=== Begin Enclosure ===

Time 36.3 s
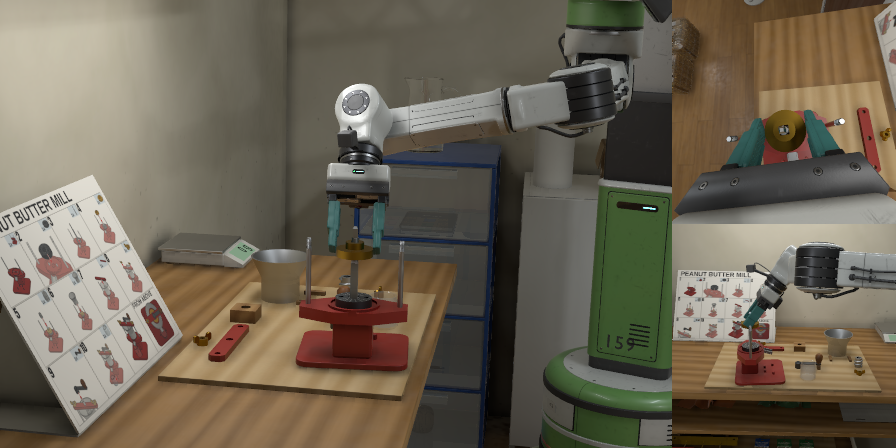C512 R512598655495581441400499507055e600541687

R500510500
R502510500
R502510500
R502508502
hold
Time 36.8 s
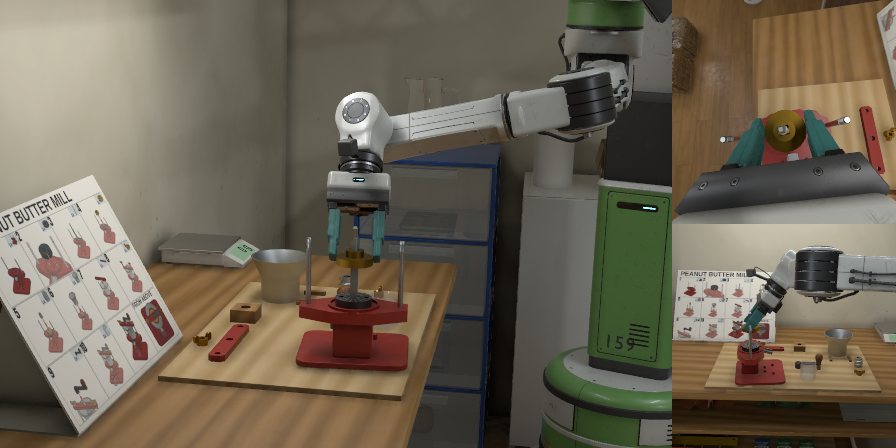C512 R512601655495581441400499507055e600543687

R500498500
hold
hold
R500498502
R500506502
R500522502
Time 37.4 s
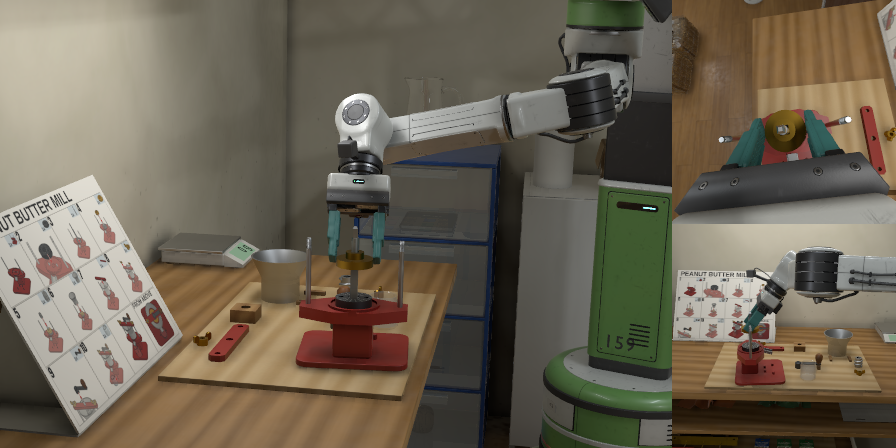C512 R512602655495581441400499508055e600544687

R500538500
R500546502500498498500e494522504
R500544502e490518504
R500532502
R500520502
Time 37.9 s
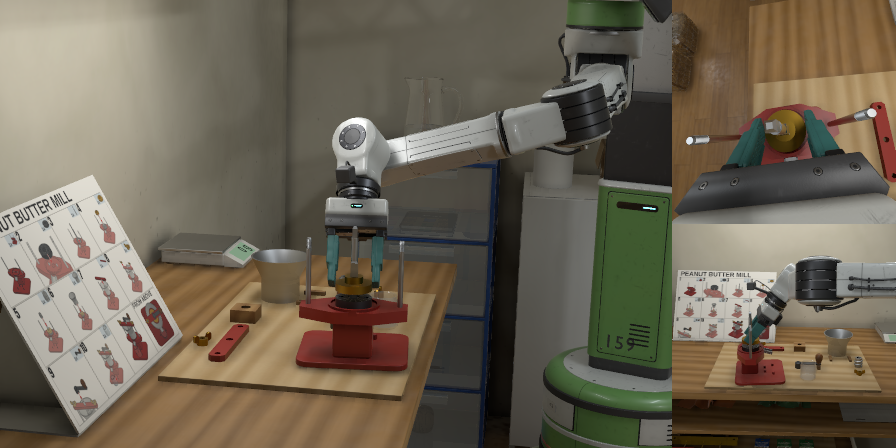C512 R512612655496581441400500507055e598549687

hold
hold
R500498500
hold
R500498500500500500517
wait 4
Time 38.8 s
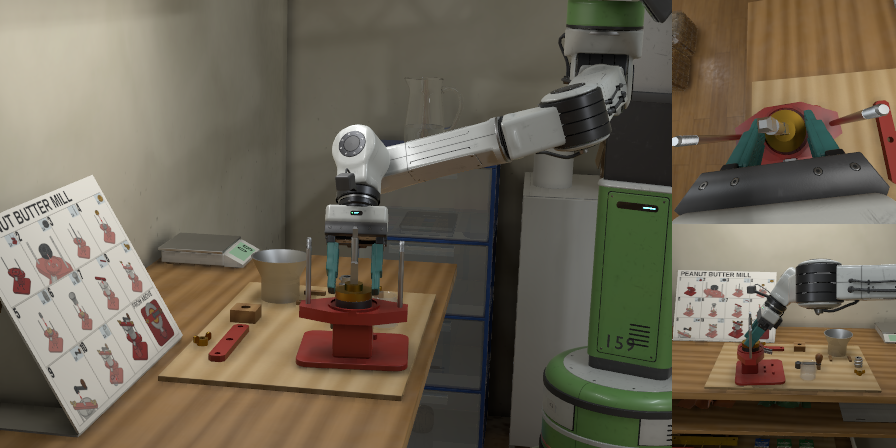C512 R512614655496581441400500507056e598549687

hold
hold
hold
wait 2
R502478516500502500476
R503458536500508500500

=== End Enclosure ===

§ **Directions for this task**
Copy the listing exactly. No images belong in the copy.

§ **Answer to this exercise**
Time 36.3 s
C512 R512598655495581441400499507055e600541687

R500510500
R502510500
R502510500
R502508502
hold
Time 36.8 s
C512 R512601655495581441400499507055e600543687

R500498500
hold
hold
R500498502
R500506502
R500522502
Time 37.4 s
C512 R512602655495581441400499508055e600544687

R500538500
R500546502500498498500e494522504
R500544502e490518504
R500532502
R500520502
Time 37.9 s
C512 R512612655496581441400500507055e598549687

hold
hold
R500498500
hold
R500498500500500500517
wait 4
Time 38.8 s
C512 R512614655496581441400500507056e598549687

hold
hold
hold
wait 2
R502478516500502500476
R503458536500508500500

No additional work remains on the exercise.